宋会长都被吓了一跳,忙站出来打圆场,“石书记,坐,喝杯茶去去火。”
石书记头一回被人劈头盖脸的怼,还是当着这么多干部的面,手指气得发抖,茶杯都握不住,一忍再忍,还是忍不住,再次一拍桌子,指着水琅道:
“你行,你能,你就是让我们这么多人在这候着,在明知道那些资本家已经携款潜逃的情况下,在这使拖延政策,目的何为,群众的眼睛是雪亮的,我们全都知道!”
水琅平静道:“群众眼睛是雪亮的,你眼睛是瞎的?”
“你!”
石书记从来没与这样说话不客气的人对过话,“事实摆在这里,他们就是没有来,你再狡辩也没有用!”
“他们来不来关我什么事?”水琅看着对面的老干部,“座谈会是我召开的?名单是我拟定的?是我让他们来的,还是我保证过他们会来?”
石书记再次被堵得说不出话,“詹鸿栋是你保证的绝对没有问题吧?”
“这个绝对保证书在哪,拿出来给我看看。”
“……”
石书记转移视线,看向宋青松,“宋会长,你是不是跟我说过,这个人绝对没有问题,还说是她推荐保证的,是不是你说的!”
宋会长:“我没说过绝对。”
石书记气急:“你!”
“你什么你。”水琅靠在椅背上,“劳动改造学习班,是我推荐的詹老,学习班出过问题吗?”
石书记像是抓到了把柄,忙道:“劳动改造班没出问题,不代表现在没出问题,今天这结果,已经说明了这人很有问题!这些都得是你的责任!”

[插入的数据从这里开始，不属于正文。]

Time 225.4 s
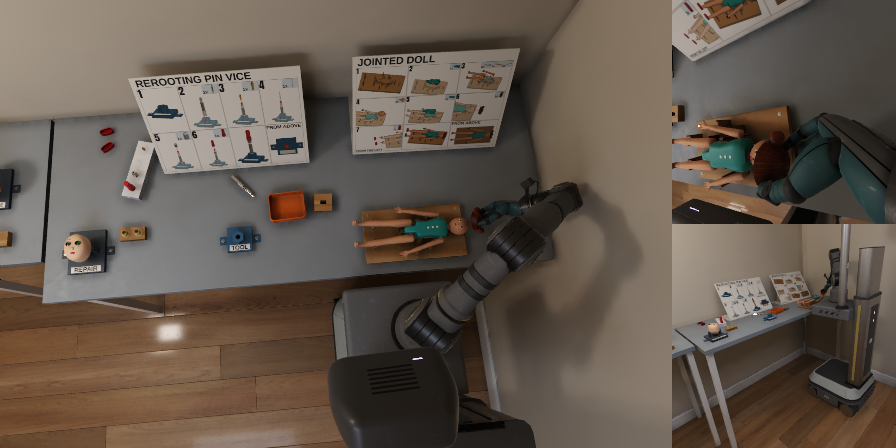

“哦,既然出问题了,那你赶紧推荐个比詹鸿栋同志更厉害的人过来吧。”
“……”
石书记彻底沉默,不出声。
水琅冷笑两声,“正事不干,批判比谁都快,无能者狂叫,今天算是见识到了,宋会长,我前面跟你提过的事,你好好查查。”
“你这是什么眼神!”
石书记看着宋会长一脸怀疑,顿时气得鼻子冒火,“现在是她可疑,资本家都跑光了,就该把她抓起来,好好审查!”
“谁跑了?”
大门口突然响起一道声音,众人转头看过去。
詹鸿栋穿着一身俭朴的蓝褂,风尘仆仆,后面出现拎着行李的詹栩安,许予霄与盛佳芮随后走进来。
紧接着一位位饱经风霜的资本家。
一百多位工商界人士。
一个接一个出现在众人眼前。
会场里的人全都震地说不出话。
石书记的火气也被卡在一半,被眼前的场景震地两眼发直。
詹鸿栋真的出现了!
宋会长瞬间站起来,看了一眼水琅,激动地不能自已,赶忙走过去,“詹老,快坐下。”
詹鸿栋笑着与宋会长握了握手,看向水琅,眼里写满了一切尽在不言中,再看向石书记,“刚才在聊谁跑了?”
石书记:“……”
他还在震惊着。
这么多人怎么说出现就出现了?!
“是在说南方最近出现的逃港潮。”
宋会长打着圆场解释着,突然,听到后方响起水琅的声音:“是在说你们提前携款逃港了。”
宋会长:“……”
石书记:“…….”
众人:“……”
沉默震耳欲聋。
水琅:“石书记说的。”
石书记:“……!!!”
全场空气尴尬凝固。
宋会长一嘴的话,但在这种尴尬的氛围下,已经完全组不成句子说出来打圆场。
当事人石书记更是恨不得挖个洞钻进去,像从来没见过人似的看着水琅。
活了大半辈子了,还是第一次遇见这种当着人面就直接告状,把他弄得下不来台的人!
“石书记。”
水琅突然再次点名,石书记冷不丁打了个激灵,眼神出现防备,看着她。
“你打算怎么道歉?”水琅靠在椅子上没起身,“最近法律似乎是多了诽谤这一条,不过我也不是法律系,在座的人有没有懂法律的同志?这种中伤诽谤,一般判个什么罪名?”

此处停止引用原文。